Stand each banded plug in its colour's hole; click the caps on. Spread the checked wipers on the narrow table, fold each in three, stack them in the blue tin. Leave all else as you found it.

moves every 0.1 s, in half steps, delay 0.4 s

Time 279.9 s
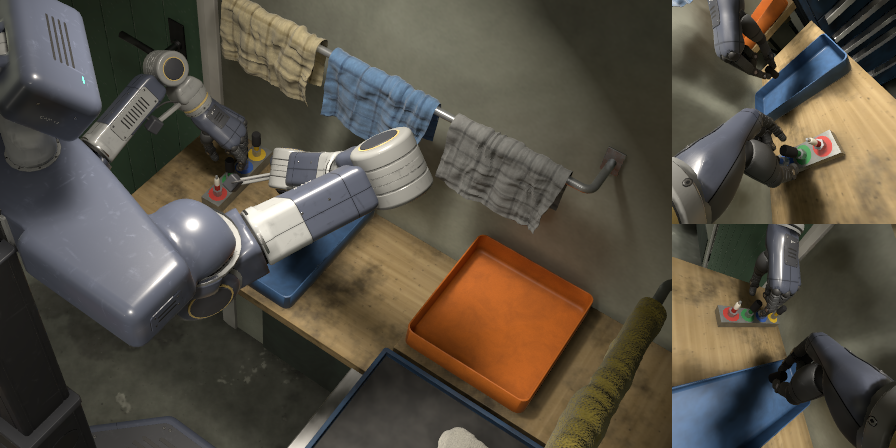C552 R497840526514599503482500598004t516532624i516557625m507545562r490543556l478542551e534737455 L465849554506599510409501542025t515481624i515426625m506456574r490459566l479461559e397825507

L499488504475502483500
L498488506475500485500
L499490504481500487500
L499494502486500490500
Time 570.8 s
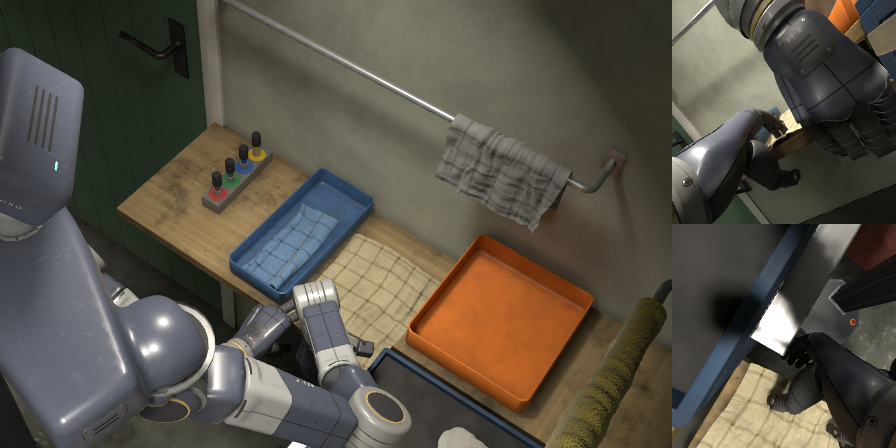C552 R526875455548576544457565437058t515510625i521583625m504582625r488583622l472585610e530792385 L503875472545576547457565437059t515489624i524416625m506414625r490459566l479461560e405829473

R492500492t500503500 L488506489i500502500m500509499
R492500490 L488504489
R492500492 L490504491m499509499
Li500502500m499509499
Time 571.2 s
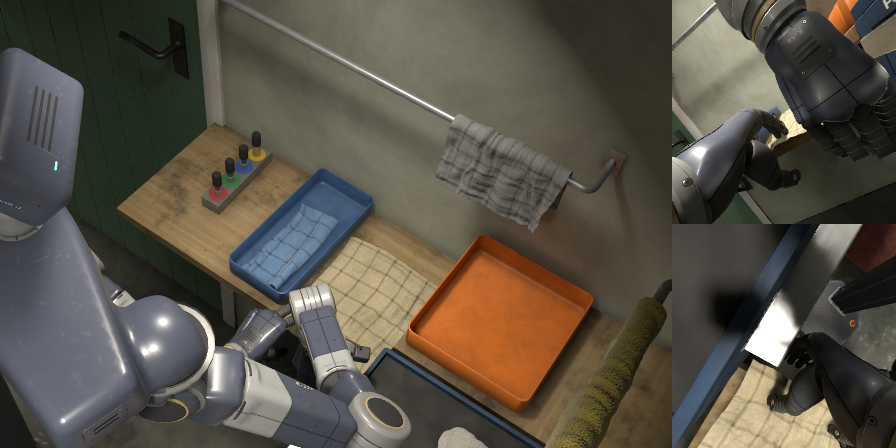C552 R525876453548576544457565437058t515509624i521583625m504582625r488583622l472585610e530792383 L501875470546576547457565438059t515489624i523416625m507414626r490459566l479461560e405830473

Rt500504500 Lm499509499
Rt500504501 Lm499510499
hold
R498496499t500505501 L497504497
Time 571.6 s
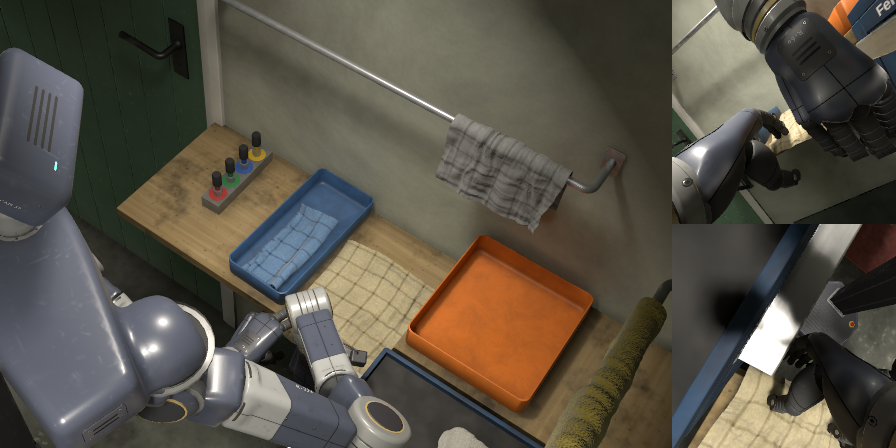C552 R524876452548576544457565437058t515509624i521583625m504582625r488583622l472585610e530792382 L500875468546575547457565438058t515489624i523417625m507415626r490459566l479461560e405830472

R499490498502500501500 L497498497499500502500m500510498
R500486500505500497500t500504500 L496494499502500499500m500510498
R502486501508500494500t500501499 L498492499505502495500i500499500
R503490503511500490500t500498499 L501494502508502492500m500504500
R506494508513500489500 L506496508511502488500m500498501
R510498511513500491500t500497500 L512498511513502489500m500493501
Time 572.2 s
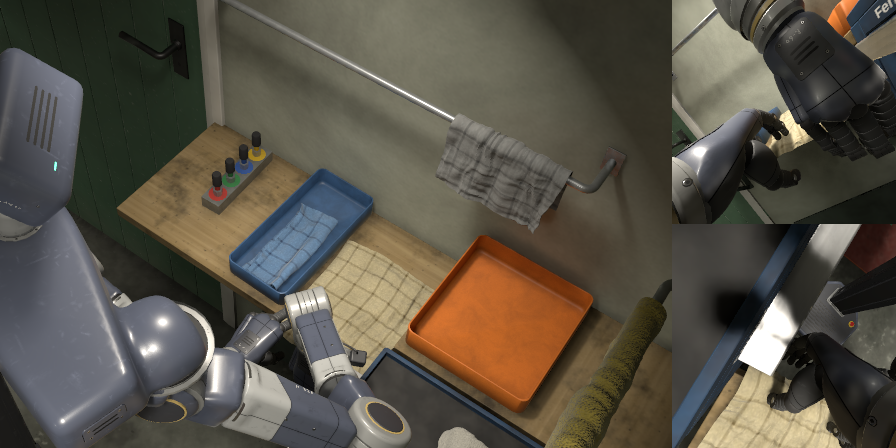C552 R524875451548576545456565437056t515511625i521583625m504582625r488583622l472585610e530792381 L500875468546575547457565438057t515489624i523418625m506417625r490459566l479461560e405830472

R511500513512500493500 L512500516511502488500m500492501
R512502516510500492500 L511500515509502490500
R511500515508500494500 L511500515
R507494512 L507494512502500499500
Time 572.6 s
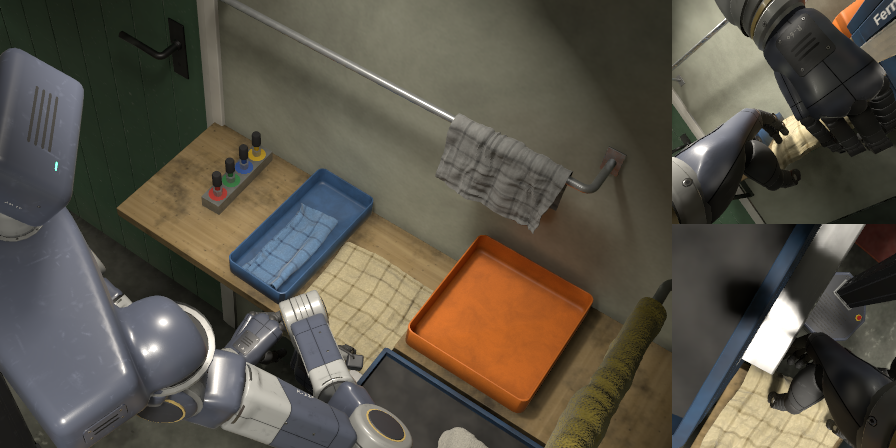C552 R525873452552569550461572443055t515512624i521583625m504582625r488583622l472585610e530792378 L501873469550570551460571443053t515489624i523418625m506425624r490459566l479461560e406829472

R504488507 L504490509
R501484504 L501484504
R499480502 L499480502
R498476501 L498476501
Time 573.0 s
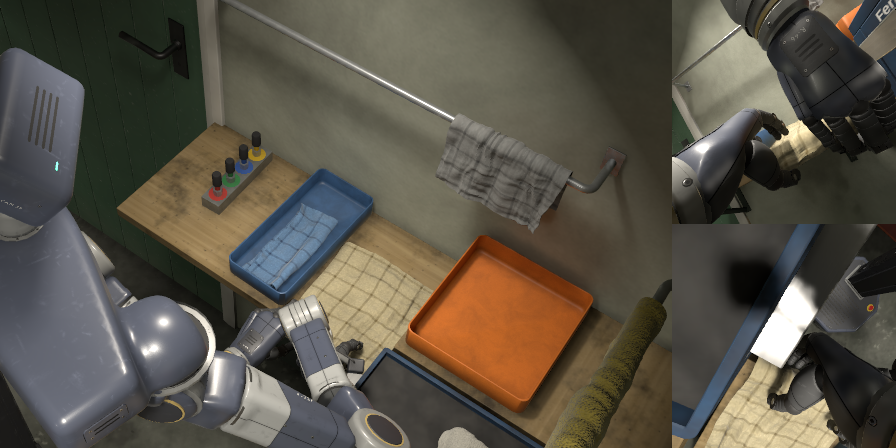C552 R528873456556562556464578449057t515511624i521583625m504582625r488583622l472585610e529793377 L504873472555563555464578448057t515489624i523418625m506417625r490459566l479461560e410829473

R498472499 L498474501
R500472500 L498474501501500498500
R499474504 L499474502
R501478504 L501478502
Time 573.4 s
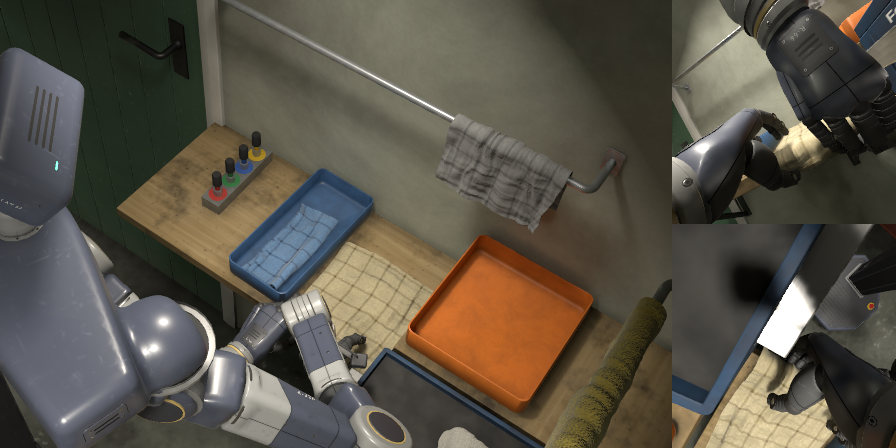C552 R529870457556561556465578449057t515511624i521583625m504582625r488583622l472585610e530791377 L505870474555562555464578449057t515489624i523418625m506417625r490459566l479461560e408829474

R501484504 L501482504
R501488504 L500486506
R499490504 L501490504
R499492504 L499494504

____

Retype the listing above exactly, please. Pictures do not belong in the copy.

Stand each banded plug in its colour's hole; click the caps on. Spread the checked wipers on the narrow table, fold each in three, stack them in the blue tin. Leave all else as you found it.

moves every 0.1 s, in half steps, delay 0.4 s

Time 279.9 s
C552 R497840526514599503482500598004t516532624i516557625m507545562r490543556l478542551e534737455 L465849554506599510409501542025t515481624i515426625m506456574r490459566l479461559e397825507

L499488504475502483500
L498488506475500485500
L499490504481500487500
L499494502486500490500
Time 570.8 s
C552 R526875455548576544457565437058t515510625i521583625m504582625r488583622l472585610e530792385 L503875472545576547457565437059t515489624i524416625m506414625r490459566l479461560e405829473

R492500492t500503500 L488506489i500502500m500509499
R492500490 L488504489
R492500492 L490504491m499509499
Li500502500m499509499
Time 571.2 s
C552 R525876453548576544457565437058t515509624i521583625m504582625r488583622l472585610e530792383 L501875470546576547457565438059t515489624i523416625m507414626r490459566l479461560e405830473

Rt500504500 Lm499509499
Rt500504501 Lm499510499
hold
R498496499t500505501 L497504497
Time 571.6 s
C552 R524876452548576544457565437058t515509624i521583625m504582625r488583622l472585610e530792382 L500875468546575547457565438058t515489624i523417625m507415626r490459566l479461560e405830472

R499490498502500501500 L497498497499500502500m500510498
R500486500505500497500t500504500 L496494499502500499500m500510498
R502486501508500494500t500501499 L498492499505502495500i500499500
R503490503511500490500t500498499 L501494502508502492500m500504500
R506494508513500489500 L506496508511502488500m500498501
R510498511513500491500t500497500 L512498511513502489500m500493501
Time 572.2 s
C552 R524875451548576545456565437056t515511625i521583625m504582625r488583622l472585610e530792381 L500875468546575547457565438057t515489624i523418625m506417625r490459566l479461560e405830472

R511500513512500493500 L512500516511502488500m500492501
R512502516510500492500 L511500515509502490500
R511500515508500494500 L511500515
R507494512 L507494512502500499500
Time 572.6 s
C552 R525873452552569550461572443055t515512624i521583625m504582625r488583622l472585610e530792378 L501873469550570551460571443053t515489624i523418625m506425624r490459566l479461560e406829472

R504488507 L504490509
R501484504 L501484504
R499480502 L499480502
R498476501 L498476501
Time 573.0 s
C552 R528873456556562556464578449057t515511624i521583625m504582625r488583622l472585610e529793377 L504873472555563555464578448057t515489624i523418625m506417625r490459566l479461560e410829473

R498472499 L498474501
R500472500 L498474501501500498500
R499474504 L499474502
R501478504 L501478502
Time 573.4 s
C552 R529870457556561556465578449057t515511624i521583625m504582625r488583622l472585610e530791377 L505870474555562555464578449057t515489624i523418625m506417625r490459566l479461560e408829474

R501484504 L501482504
R501488504 L500486506
R499490504 L501490504
R499492504 L499494504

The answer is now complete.